The ventricles have much thicker and stronger walls than the atrium. The left ventricle is thicker and more rounded than the right. These proportions indicate the force of contraction needed to move the blood to its immediate destination. The left ventricle must work harder to propel blood throughout the body than the right does to move it to the lungs. Nonetheless, all of the chambers must move the same volume of blood in the same number of strokes.Thus their capacities are of comparable size, expelling approximately 70-90 ml. (two or three ounces) of blood with each contraction.

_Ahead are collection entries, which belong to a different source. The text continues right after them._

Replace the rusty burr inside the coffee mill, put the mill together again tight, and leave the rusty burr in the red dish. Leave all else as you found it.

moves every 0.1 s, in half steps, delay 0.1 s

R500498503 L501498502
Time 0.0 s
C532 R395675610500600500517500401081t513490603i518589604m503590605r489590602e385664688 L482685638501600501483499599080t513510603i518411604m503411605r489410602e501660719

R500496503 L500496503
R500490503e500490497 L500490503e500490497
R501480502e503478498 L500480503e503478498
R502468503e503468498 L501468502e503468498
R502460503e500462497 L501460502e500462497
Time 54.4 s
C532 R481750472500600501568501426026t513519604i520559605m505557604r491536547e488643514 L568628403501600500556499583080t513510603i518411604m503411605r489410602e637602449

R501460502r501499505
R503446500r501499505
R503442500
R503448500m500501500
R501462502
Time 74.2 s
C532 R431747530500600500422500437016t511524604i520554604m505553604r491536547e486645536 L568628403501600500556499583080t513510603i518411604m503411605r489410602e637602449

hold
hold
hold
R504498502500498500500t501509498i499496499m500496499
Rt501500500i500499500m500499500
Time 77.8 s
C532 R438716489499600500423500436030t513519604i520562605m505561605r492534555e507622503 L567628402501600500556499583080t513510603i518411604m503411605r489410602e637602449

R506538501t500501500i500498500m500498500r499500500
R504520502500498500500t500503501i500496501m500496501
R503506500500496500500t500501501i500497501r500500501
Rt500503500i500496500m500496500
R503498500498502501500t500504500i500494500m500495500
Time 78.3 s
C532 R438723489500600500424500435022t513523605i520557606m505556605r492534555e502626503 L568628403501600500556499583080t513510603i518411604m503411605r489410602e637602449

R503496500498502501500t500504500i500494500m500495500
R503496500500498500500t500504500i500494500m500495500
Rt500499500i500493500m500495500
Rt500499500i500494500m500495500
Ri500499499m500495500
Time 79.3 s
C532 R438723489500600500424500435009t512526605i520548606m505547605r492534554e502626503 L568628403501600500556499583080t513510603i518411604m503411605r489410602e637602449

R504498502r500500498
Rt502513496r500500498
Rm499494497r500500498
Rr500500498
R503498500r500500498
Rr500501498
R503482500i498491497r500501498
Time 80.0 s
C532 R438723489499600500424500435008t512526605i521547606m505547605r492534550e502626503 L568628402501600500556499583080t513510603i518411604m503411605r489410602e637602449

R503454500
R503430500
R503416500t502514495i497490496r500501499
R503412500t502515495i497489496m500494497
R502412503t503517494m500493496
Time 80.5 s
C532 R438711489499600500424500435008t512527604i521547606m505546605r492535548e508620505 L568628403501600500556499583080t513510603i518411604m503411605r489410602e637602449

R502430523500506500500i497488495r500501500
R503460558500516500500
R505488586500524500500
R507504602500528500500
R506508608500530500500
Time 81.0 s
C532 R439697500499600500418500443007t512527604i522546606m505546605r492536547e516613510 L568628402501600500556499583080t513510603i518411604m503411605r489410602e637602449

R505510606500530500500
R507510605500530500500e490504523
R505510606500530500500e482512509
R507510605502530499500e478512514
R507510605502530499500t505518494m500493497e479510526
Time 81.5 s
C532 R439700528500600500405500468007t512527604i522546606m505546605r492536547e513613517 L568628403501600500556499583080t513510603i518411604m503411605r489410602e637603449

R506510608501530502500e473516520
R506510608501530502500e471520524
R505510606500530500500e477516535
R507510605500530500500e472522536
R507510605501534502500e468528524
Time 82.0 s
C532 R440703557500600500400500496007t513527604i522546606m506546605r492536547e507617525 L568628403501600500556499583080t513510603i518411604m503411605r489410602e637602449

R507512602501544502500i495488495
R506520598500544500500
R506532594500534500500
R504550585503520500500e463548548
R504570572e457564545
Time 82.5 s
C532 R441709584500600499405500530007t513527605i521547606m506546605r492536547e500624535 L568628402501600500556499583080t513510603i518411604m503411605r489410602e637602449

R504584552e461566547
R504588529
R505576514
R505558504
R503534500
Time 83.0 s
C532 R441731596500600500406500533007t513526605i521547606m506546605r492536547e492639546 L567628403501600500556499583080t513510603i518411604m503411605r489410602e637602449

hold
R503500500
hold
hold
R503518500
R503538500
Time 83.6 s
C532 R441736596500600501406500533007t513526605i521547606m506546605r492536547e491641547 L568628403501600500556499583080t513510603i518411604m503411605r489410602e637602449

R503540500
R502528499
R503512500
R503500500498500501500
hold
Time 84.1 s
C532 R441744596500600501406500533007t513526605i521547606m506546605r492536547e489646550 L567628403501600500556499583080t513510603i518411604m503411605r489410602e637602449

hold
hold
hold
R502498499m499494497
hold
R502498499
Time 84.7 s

The fibers of the myocardium encircle the chambers of the heart so as to compress them. A single fiber will weave around both right and left chambers. This ensures that the two will contract simultaneously.
The atria are formed embryologically by the merging of the sinus venosus and the atrium. These two parts are distinguishable in the adult heart by the structure of their walls. The walls derived from the sinus are smooth and regular, resembling the lining of large veins. The true atrial walls have conspicuous muscular bands, called the pectinate muscles. The abrupt line along which the two parts fuse is called the crista terminalis.
The septum that divides the atria into right and left chambers formed later in the fetal period by growth inward from all sides of the chamber. The point of the last communication between the two sides is marked by a small depression, the fossa ovalis (see below).
The right atrium receives the superior and inferior venae cavae. These are large vessels, vertically aligned with one another and blending into the right wall of the chamber. A smaller opening into the atrium permits the flow of blood from the coronary sinus. The right atrium empties inferiorly into the right ventricle by way of the tricuspid valve.
The left atrium receives four pulmonary veins, two from each of the lungs. These enter the back of the heart running horizontally. Blood from the left atrium passes through the bicuspid valve into the left ventricle.
The ventricles have thicker and more muscular walls than the atria. The muscle fibers that form them encircle the chambers and terminate in pronounced ridges on the inner walls. These ridges are called trabeculae carnae and give the ventricles a much different appearance than the atria.
In the right ventricle, the three flaps of the tricuspid valve open into the ventricle. Each of the flaps is extended by a few fibers called the chordae tendiniae, which in turn are anchored to the wall or floor of the ventricle by muscular processes called thepapillary muscles. The papillary muscles are extensions of bundles of muscle fibers that make up the ventricular walls. As the ventricle contracts, so do the papillary muscles. At first glance, it might appear that they function to draw open the flaps of the valve. This is not the case, and it may be emphasized that opening and closing the valves is a passive operation. Because the muscles contract as the ventricle is contracting, they are working just as rising blood pressure in the ventricle is closing the valve. Their critical role is to provide tension on the chordae tendiniae to stabilize the flaps of the valve and prevent them from being swept upwards into the atrium.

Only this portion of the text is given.